The design has 4 sections, as shown in the following screenshot
If you think their design copies the Horizon Inventory dashboard, you’re right! That dashboard was basically the 2.0 of the vSphere inventory dashboards, so now you’re seeing vSphere delivers the 3.0.
They can also navigate to one another. The relationship widget below sports the navigation. Pick an object and then choose the dashboard navigation.
Compute Inventory
Let’s use the Compute Inventory dashboard to represent the 3 dashboards.

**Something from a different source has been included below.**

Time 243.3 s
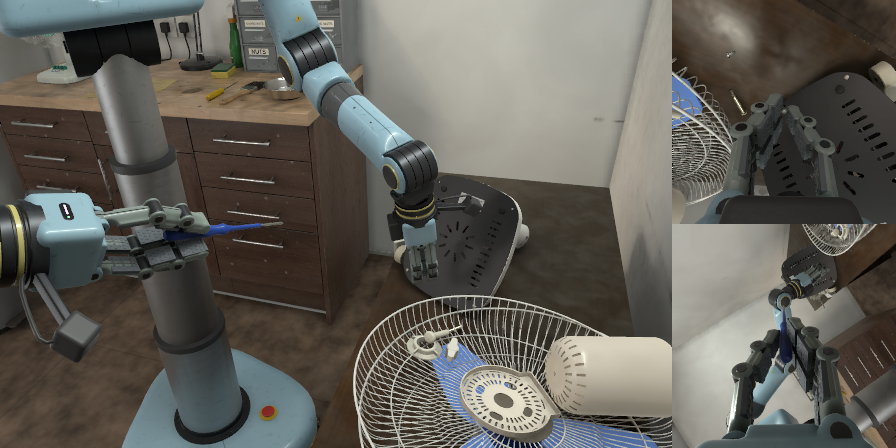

The next row is a set of distribution chart. Due to limited space, I’ve provided only 2 charts, focusing on the cluster object. Since this inventory and not configuration, we should focus on the count of members.
The next row is a set of pie charts. Let me know if you have improvements on what the top 3 things you want to be shown as pie charts.
If you have larger screen real estate, add more pie chart for better insight into the type of items you have in your inventory.
Detail Section
The last row is always the lowest level of details, hence a table is chosen. For the compute inventory, we need to cover cluster, ESXi host and resource pools. That’s why you notice 3 tables, one for cluster, one for ESXi and one for resource pools.
I added a navigation from the cluster table into the cluster performance and cluster capacity dashboard.
Customization tip
- A heat map showing clusters in the report scope. Size by the number of ESXi hosts, color by the number of VM. Alternatively, you fix the size and use the VM:Host ratio as the color.
Hardware Integration
In large environment with hundreds of ESXi, it is useful to be able to locate the physical location. To do that, integrate the hardware management with VCF Operations.
Ensure the rack name is unique, as you will use it to create the rack object in VCF Operations.